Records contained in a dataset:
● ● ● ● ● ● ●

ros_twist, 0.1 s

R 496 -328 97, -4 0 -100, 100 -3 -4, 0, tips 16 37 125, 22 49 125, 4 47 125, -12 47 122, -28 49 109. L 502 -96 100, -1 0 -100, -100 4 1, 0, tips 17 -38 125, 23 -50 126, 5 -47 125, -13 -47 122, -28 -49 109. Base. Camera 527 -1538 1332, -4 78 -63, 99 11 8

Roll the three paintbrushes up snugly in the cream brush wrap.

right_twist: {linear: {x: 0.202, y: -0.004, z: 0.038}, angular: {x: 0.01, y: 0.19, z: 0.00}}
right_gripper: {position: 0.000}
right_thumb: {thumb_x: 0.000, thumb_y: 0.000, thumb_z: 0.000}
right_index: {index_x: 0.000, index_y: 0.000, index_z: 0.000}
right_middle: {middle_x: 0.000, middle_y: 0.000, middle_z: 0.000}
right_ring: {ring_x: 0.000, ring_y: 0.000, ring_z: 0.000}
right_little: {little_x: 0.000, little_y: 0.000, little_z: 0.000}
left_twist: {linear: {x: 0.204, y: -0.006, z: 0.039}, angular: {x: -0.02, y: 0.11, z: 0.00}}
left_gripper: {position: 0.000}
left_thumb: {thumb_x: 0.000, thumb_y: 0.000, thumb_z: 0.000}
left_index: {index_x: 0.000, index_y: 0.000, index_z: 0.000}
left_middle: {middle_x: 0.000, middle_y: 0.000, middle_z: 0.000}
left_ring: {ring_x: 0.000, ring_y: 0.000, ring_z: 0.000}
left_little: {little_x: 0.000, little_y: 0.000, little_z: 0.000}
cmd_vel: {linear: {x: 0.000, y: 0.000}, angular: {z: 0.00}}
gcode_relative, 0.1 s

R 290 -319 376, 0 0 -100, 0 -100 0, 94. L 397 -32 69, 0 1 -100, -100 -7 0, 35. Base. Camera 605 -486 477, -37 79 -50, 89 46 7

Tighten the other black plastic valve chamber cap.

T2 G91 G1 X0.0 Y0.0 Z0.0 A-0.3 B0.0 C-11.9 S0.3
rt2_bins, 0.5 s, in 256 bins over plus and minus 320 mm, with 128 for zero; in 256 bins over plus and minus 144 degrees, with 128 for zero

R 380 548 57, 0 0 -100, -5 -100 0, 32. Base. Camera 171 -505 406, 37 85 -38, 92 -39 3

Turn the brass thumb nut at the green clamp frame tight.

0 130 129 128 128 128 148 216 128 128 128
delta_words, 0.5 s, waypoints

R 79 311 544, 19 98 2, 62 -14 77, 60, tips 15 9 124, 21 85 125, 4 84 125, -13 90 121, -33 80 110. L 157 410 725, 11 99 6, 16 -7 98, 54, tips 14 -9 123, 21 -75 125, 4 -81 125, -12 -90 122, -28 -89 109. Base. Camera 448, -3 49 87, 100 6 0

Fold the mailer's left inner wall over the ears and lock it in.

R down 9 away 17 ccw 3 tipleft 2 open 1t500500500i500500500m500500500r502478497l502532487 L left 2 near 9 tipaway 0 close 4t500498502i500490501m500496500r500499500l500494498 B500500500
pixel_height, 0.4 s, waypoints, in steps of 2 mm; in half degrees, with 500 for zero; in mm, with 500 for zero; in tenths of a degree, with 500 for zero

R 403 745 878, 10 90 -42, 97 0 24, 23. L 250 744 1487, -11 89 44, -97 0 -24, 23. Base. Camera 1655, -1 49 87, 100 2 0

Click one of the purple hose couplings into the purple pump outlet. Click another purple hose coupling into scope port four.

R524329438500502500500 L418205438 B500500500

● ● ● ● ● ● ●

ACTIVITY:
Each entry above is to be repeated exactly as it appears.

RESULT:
ros_twist, 0.1 s

R 496 -328 97, -4 0 -100, 100 -3 -4, 0, tips 16 37 125, 22 49 125, 4 47 125, -12 47 122, -28 49 109. L 502 -96 100, -1 0 -100, -100 4 1, 0, tips 17 -38 125, 23 -50 126, 5 -47 125, -13 -47 122, -28 -49 109. Base. Camera 527 -1538 1332, -4 78 -63, 99 11 8

Roll the three paintbrushes up snugly in the cream brush wrap.

right_twist: {linear: {x: 0.202, y: -0.004, z: 0.038}, angular: {x: 0.01, y: 0.19, z: 0.00}}
right_gripper: {position: 0.000}
right_thumb: {thumb_x: 0.000, thumb_y: 0.000, thumb_z: 0.000}
right_index: {index_x: 0.000, index_y: 0.000, index_z: 0.000}
right_middle: {middle_x: 0.000, middle_y: 0.000, middle_z: 0.000}
right_ring: {ring_x: 0.000, ring_y: 0.000, ring_z: 0.000}
right_little: {little_x: 0.000, little_y: 0.000, little_z: 0.000}
left_twist: {linear: {x: 0.204, y: -0.006, z: 0.039}, angular: {x: -0.02, y: 0.11, z: 0.00}}
left_gripper: {position: 0.000}
left_thumb: {thumb_x: 0.000, thumb_y: 0.000, thumb_z: 0.000}
left_index: {index_x: 0.000, index_y: 0.000, index_z: 0.000}
left_middle: {middle_x: 0.000, middle_y: 0.000, middle_z: 0.000}
left_ring: {ring_x: 0.000, ring_y: 0.000, ring_z: 0.000}
left_little: {little_x: 0.000, little_y: 0.000, little_z: 0.000}
cmd_vel: {linear: {x: 0.000, y: 0.000}, angular: {z: 0.00}}
gcode_relative, 0.1 s

R 290 -319 376, 0 0 -100, 0 -100 0, 94. L 397 -32 69, 0 1 -100, -100 -7 0, 35. Base. Camera 605 -486 477, -37 79 -50, 89 46 7

Tighten the other black plastic valve chamber cap.

T2 G91 G1 X0.0 Y0.0 Z0.0 A-0.3 B0.0 C-11.9 S0.3
rt2_bins, 0.5 s, in 256 bins over plus and minus 320 mm, with 128 for zero; in 256 bins over plus and minus 144 degrees, with 128 for zero

R 380 548 57, 0 0 -100, -5 -100 0, 32. Base. Camera 171 -505 406, 37 85 -38, 92 -39 3

Turn the brass thumb nut at the green clamp frame tight.

0 130 129 128 128 128 148 216 128 128 128
delta_words, 0.5 s, waypoints

R 79 311 544, 19 98 2, 62 -14 77, 60, tips 15 9 124, 21 85 125, 4 84 125, -13 90 121, -33 80 110. L 157 410 725, 11 99 6, 16 -7 98, 54, tips 14 -9 123, 21 -75 125, 4 -81 125, -12 -90 122, -28 -89 109. Base. Camera 448, -3 49 87, 100 6 0

Fold the mailer's left inner wall over the ears and lock it in.

R down 9 away 17 ccw 3 tipleft 2 open 1t500500500i500500500m500500500r502478497l502532487 L left 2 near 9 tipaway 0 close 4t500498502i500490501m500496500r500499500l500494498 B500500500
pixel_height, 0.4 s, waypoints, in steps of 2 mm; in half degrees, with 500 for zero; in mm, with 500 for zero; in tenths of a degree, with 500 for zero

R 403 745 878, 10 90 -42, 97 0 24, 23. L 250 744 1487, -11 89 44, -97 0 -24, 23. Base. Camera 1655, -1 49 87, 100 2 0

Click one of the purple hose couplings into the purple pump outlet. Click another purple hose coupling into scope port four.

R524329438500502500500 L418205438 B500500500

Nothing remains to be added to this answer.